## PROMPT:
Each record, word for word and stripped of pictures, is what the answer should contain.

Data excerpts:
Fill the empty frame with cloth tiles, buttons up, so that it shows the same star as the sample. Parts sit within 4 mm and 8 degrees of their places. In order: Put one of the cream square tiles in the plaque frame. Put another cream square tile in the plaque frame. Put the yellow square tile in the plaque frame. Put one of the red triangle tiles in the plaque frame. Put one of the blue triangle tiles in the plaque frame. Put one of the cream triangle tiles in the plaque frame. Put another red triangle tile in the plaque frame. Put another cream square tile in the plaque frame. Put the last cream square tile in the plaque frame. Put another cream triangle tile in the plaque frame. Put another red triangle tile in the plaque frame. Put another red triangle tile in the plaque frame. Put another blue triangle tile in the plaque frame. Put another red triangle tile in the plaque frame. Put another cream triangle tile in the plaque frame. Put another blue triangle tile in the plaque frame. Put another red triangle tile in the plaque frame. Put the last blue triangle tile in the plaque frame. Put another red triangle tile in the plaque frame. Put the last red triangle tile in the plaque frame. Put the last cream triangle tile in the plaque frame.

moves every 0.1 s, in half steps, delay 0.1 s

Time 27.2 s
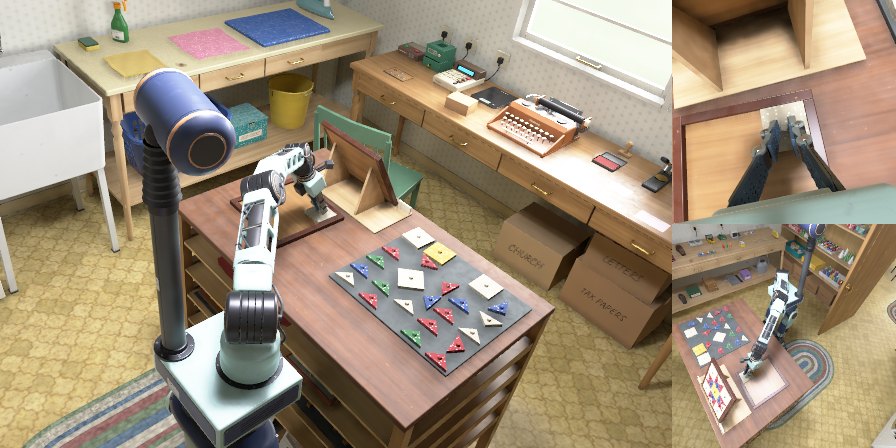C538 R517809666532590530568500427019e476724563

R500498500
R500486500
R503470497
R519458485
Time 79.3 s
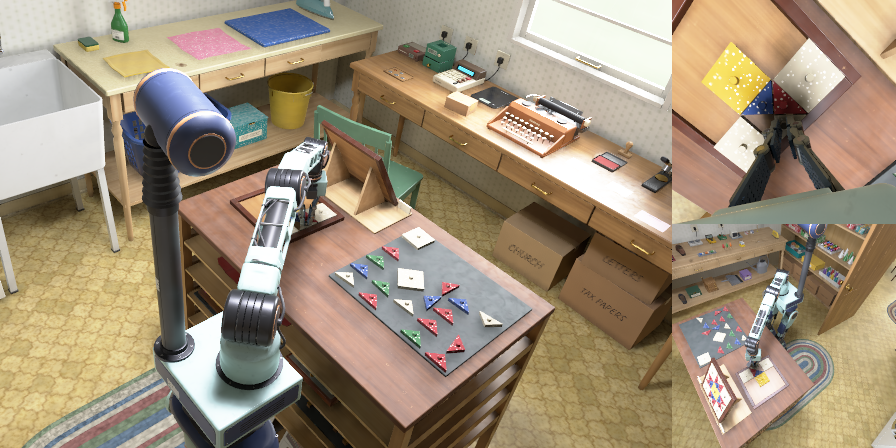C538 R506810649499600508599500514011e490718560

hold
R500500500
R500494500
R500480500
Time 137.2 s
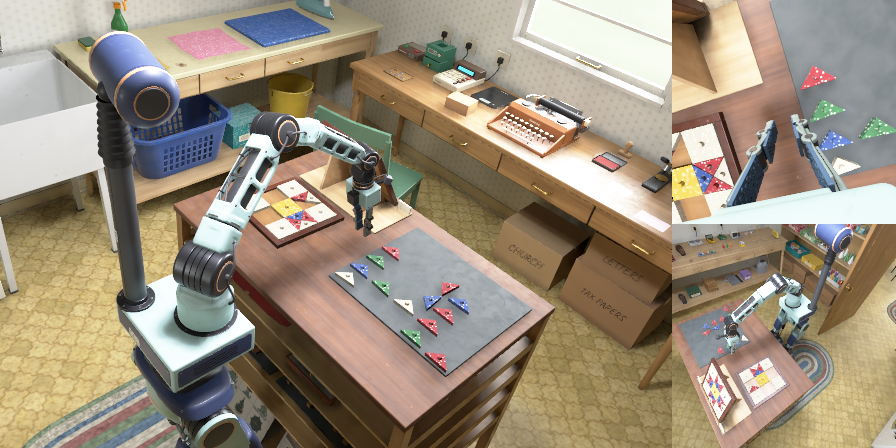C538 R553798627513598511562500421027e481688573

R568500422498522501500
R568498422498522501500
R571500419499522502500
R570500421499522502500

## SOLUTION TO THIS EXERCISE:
Fill the empty frame with cloth tiles, buttons up, so that it shows the same star as the sample. Parts sit within 4 mm and 8 degrees of their places. In order: Put one of the cream square tiles in the plaque frame. Put another cream square tile in the plaque frame. Put the yellow square tile in the plaque frame. Put one of the red triangle tiles in the plaque frame. Put one of the blue triangle tiles in the plaque frame. Put one of the cream triangle tiles in the plaque frame. Put another red triangle tile in the plaque frame. Put another cream square tile in the plaque frame. Put the last cream square tile in the plaque frame. Put another cream triangle tile in the plaque frame. Put another red triangle tile in the plaque frame. Put another red triangle tile in the plaque frame. Put another blue triangle tile in the plaque frame. Put another red triangle tile in the plaque frame. Put another cream triangle tile in the plaque frame. Put another blue triangle tile in the plaque frame. Put another red triangle tile in the plaque frame. Put the last blue triangle tile in the plaque frame. Put another red triangle tile in the plaque frame. Put the last red triangle tile in the plaque frame. Put the last cream triangle tile in the plaque frame.

moves every 0.1 s, in half steps, delay 0.1 s

Time 27.2 s
C538 R517809666532590530568500427019e476724563

R500498500
R500486500
R503470497
R519458485
Time 79.3 s
C538 R506810649499600508599500514011e490718560

hold
R500500500
R500494500
R500480500
Time 137.2 s
C538 R553798627513598511562500421027e481688573

R568500422498522501500
R568498422498522501500
R571500419499522502500
R570500421499522502500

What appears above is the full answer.